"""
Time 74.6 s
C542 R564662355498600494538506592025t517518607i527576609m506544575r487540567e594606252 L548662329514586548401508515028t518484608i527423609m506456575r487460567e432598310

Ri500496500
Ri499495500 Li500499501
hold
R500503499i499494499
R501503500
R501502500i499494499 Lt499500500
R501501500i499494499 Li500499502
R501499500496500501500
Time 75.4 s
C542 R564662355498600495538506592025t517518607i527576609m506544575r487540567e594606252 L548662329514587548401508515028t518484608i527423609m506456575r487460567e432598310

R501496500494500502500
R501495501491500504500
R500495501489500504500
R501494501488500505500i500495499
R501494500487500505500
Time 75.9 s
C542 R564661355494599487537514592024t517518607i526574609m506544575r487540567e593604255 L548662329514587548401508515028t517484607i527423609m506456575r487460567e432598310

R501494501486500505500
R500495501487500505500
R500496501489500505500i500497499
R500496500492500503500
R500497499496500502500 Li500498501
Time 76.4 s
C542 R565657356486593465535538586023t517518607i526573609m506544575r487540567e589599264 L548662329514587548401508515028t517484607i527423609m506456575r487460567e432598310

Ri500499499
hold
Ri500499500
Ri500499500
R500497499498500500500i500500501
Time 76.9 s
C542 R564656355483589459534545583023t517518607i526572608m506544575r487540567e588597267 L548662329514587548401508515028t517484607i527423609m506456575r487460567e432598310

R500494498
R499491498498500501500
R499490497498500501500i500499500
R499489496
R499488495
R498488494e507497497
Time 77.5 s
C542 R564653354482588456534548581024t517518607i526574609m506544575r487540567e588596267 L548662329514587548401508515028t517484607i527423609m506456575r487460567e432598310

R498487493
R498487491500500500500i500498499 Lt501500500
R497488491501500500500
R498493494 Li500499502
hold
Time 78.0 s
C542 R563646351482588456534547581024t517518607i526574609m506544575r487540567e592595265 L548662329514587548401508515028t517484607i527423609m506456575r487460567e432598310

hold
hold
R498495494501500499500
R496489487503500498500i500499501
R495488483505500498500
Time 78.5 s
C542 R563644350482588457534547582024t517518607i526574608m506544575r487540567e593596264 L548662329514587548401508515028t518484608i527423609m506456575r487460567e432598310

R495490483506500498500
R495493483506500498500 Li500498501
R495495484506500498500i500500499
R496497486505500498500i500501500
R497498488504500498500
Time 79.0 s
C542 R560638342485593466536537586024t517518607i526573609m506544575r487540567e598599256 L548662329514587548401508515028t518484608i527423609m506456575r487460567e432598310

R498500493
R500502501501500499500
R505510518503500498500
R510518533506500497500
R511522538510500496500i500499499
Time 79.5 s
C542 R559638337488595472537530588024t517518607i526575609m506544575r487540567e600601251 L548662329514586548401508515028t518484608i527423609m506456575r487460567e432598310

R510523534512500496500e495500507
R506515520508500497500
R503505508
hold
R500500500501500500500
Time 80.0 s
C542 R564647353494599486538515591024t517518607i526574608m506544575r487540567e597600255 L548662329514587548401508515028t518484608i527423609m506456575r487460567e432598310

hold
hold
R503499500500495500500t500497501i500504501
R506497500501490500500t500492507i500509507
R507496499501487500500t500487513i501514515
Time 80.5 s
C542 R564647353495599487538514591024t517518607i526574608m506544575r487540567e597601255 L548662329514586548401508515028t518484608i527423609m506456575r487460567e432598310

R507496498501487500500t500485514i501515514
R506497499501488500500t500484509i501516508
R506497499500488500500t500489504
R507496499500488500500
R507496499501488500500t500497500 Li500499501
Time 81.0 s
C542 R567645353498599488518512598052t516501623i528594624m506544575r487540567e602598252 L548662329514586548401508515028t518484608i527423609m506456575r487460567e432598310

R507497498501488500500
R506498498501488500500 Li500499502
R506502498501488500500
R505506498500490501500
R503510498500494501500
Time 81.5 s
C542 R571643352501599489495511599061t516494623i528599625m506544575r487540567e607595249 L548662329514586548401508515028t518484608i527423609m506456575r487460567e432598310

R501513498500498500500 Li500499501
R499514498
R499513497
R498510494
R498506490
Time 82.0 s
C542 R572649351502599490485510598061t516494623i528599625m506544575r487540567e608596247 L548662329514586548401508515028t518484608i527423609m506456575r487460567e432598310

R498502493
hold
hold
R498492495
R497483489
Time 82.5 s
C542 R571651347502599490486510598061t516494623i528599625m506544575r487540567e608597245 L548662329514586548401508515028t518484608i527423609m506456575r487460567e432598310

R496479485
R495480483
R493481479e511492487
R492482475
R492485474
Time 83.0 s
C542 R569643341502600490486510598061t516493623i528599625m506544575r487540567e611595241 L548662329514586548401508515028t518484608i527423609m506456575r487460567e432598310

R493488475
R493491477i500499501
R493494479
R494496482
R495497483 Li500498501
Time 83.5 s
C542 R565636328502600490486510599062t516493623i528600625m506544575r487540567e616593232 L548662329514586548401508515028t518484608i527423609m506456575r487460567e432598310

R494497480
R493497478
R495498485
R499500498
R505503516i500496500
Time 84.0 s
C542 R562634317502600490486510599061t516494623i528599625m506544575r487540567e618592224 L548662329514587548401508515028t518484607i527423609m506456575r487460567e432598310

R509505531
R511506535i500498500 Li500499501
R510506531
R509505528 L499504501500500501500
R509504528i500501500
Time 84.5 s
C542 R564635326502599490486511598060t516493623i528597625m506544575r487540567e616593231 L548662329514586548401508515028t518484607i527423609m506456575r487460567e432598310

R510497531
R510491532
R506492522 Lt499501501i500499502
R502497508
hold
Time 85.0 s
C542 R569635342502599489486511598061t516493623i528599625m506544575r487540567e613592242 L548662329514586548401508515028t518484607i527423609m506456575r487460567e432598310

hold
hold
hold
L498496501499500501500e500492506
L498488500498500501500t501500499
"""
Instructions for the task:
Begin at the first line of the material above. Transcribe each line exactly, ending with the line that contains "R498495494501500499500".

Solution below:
Time 74.6 s
C542 R564662355498600494538506592025t517518607i527576609m506544575r487540567e594606252 L548662329514586548401508515028t518484608i527423609m506456575r487460567e432598310

Ri500496500
Ri499495500 Li500499501
hold
R500503499i499494499
R501503500
R501502500i499494499 Lt499500500
R501501500i499494499 Li500499502
R501499500496500501500
Time 75.4 s
C542 R564662355498600495538506592025t517518607i527576609m506544575r487540567e594606252 L548662329514587548401508515028t518484608i527423609m506456575r487460567e432598310

R501496500494500502500
R501495501491500504500
R500495501489500504500
R501494501488500505500i500495499
R501494500487500505500
Time 75.9 s
C542 R564661355494599487537514592024t517518607i526574609m506544575r487540567e593604255 L548662329514587548401508515028t517484607i527423609m506456575r487460567e432598310

R501494501486500505500
R500495501487500505500
R500496501489500505500i500497499
R500496500492500503500
R500497499496500502500 Li500498501
Time 76.4 s
C542 R565657356486593465535538586023t517518607i526573609m506544575r487540567e589599264 L548662329514587548401508515028t517484607i527423609m506456575r487460567e432598310

Ri500499499
hold
Ri500499500
Ri500499500
R500497499498500500500i500500501
Time 76.9 s
C542 R564656355483589459534545583023t517518607i526572608m506544575r487540567e588597267 L548662329514587548401508515028t517484607i527423609m506456575r487460567e432598310

R500494498
R499491498498500501500
R499490497498500501500i500499500
R499489496
R499488495
R498488494e507497497
Time 77.5 s
C542 R564653354482588456534548581024t517518607i526574609m506544575r487540567e588596267 L548662329514587548401508515028t517484607i527423609m506456575r487460567e432598310

R498487493
R498487491500500500500i500498499 Lt501500500
R497488491501500500500
R498493494 Li500499502
hold
Time 78.0 s
C542 R563646351482588456534547581024t517518607i526574609m506544575r487540567e592595265 L548662329514587548401508515028t517484607i527423609m506456575r487460567e432598310

hold
hold
R498495494501500499500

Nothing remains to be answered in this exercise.